Barandillas y cristales rotos o maderas desgastadas: Zaragoza hará reforma de cinco de sus puentes

En total el Ayuntamiento de Zaragoza invertirá más de 7 millones de euros en los trabajos

Barandillas corroídas, cristales rotos, pavimentos de madera deteriorados y superficies metálicas sin protección. El Ayuntamiento de Zaragoza ha puesto en marcha un plan de actuación sin precedentes para renovar cinco de las infraestructuras más icónicas de la ciudad, un paquete de reformas que pretende atajar patologías que, en algunos casos, se arrastran desde hace años.

El denominado Plan de Puentes servirá para actuar sobre el puente de la carretera de Cogullada, las pasarelas del Voluntariado y de la desembocadura del Huerva, y los históricos puentes de Hierro y de Piedra. Por ahora, se llevará a cabo una primera fase técnica en la que drones, medios acuáticos y ensayos especializados permitirán radiografiar al detalle el estado de cada estructura para después acometer las obras que sean necesarias.

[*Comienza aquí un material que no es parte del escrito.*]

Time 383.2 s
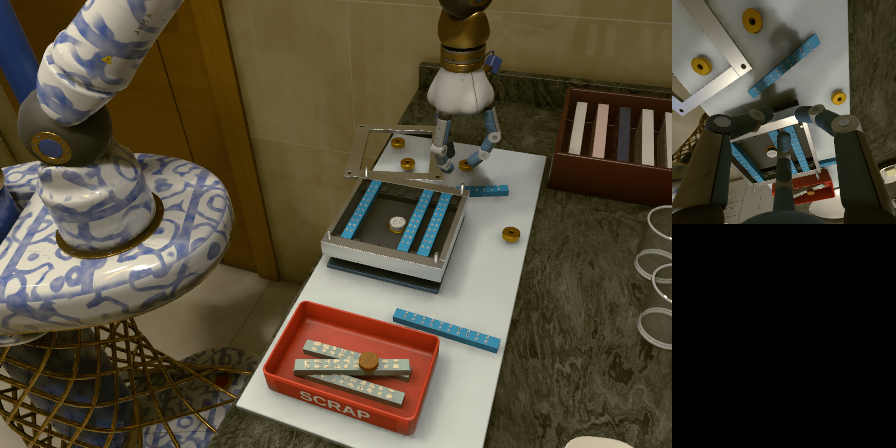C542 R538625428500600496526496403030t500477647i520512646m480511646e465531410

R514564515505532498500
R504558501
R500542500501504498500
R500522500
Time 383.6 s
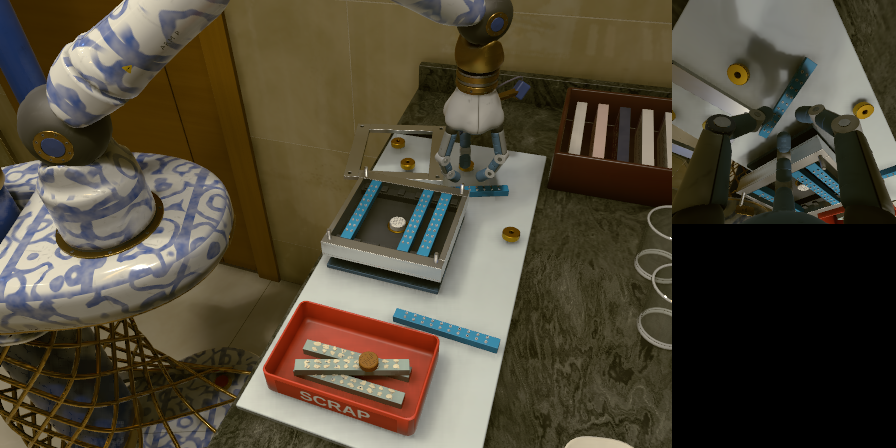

A la espera de que estos proyectos estén listos en unos cuatro meses, el consistorio zaragozano ya maneja estimaciones económicas para las futuras obras. En total serán cuatro millones de euros para el puente de Cogullada, 1,5 millones para la Pasarela del Voluntariado y el puente de la desembocadura del Huerva, 750.000 euros para la reforma del puente de Hierro y otros 750.000 euros para el puente de Piedra.

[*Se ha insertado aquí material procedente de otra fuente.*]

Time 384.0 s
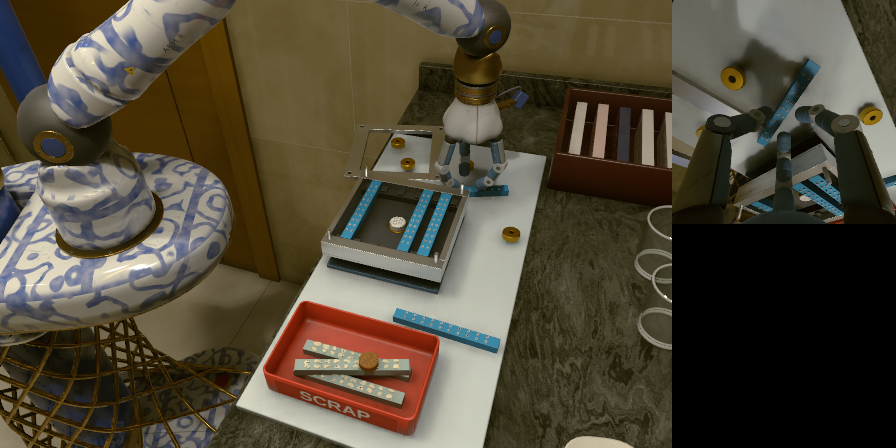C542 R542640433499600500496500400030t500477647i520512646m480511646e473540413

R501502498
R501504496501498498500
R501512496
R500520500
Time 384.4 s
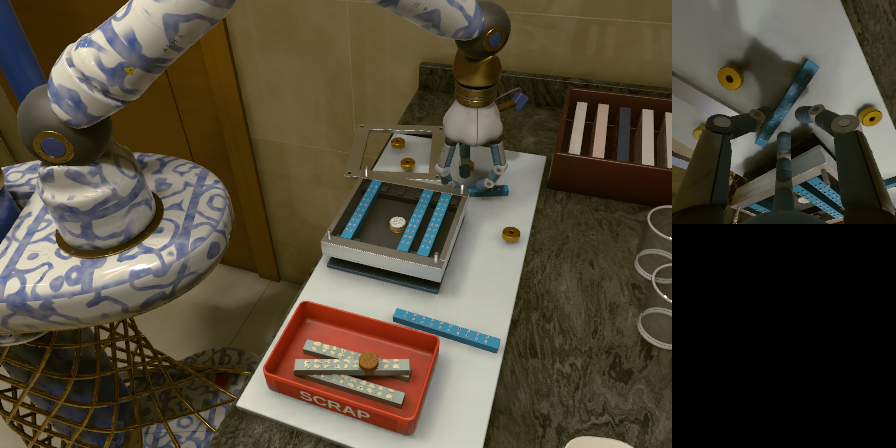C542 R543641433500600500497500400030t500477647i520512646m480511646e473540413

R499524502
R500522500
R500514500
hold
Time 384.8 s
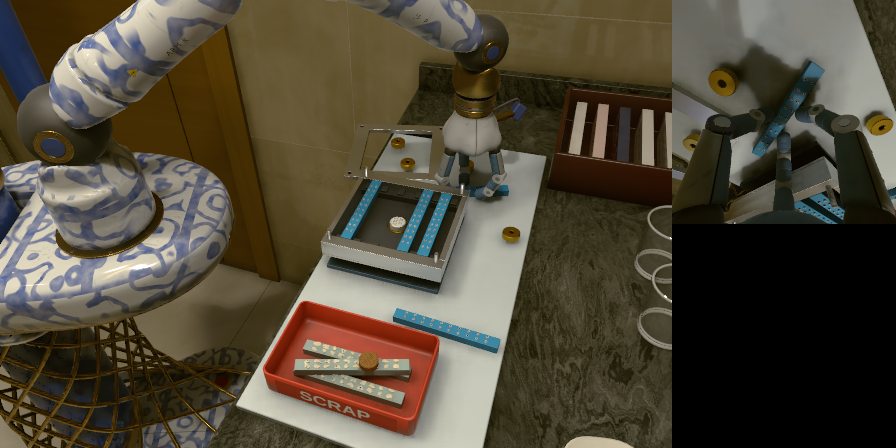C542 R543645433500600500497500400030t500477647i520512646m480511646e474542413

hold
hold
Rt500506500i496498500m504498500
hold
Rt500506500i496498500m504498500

VOLUNTARIADO Y HUERVA: CRISTALES ROTOS Y MADERA AL LÍMITE

La Pasarela del Voluntariado, una de las más jóvenes de la ciudad, acumula incidencias desde 2008. Los informes señalan rotura de cristales en los parapetos laterales, corrosión en barandillas y pérdida de espesor del pavimento. Además, se revisarán los tirantes, el mástil y el amortiguador central, claves para su estabilidad.

En el caso del puente de la desembocadura del Huerva, la intervención se centrará en el deterioro del pavimento de madera, que incluso podría sustituirse por otro material, y en la búsqueda de un cerramiento menos susceptible al vandalismo. También se evaluará la accesibilidad de la rampa de desembarque.

PUENTE DE HIERRO Y PIEDRA, LOS MÁS EMBLEMÁTICOS

El Puente de Hierro, por su parte, presenta un desgaste visible. Así, algunos de sus problemas más acusados son el deterioro del tratamiento protector de la pintura azul, barandillas rotas y otros deterioros que requieren inspección específica. El proyecto incluirá además una propuesta para mejorar su iluminación ornamental, con cálculos luminotécnicos y criterios de eficiencia energética.

La actuación en el Puente de Piedra será especialmente delicada, al tratarse de un Bien de Interés Cultural (BIC). La inspección se centrará en el desgaste de la sillería, grietas, fisuras y la vegetación que coloniza las pilas. También se cartografiarán los nidos de vencejos para garantizar su preservación durante las obras. El proyecto incorporará además un estudio de movilidad y una mejora de la iluminación ornamental.

LA REFORMA MÁS COSTOSA SERÁ LA DEL PUENTE DE COGULLADA

Por último, la intervención más cuantiosa será la del puente de la carretera de Cogullada sobre el ferrocarril. Allí los técnicos revisarán descorchones, corrosión de armaduras, impermeabilidad del tablero y estado de las bovedillas. La obra incluirá la renovación del asfaltado de 400 metros, nuevas juntas y espacio reservado para una nueva tubería de abastecimiento de agua.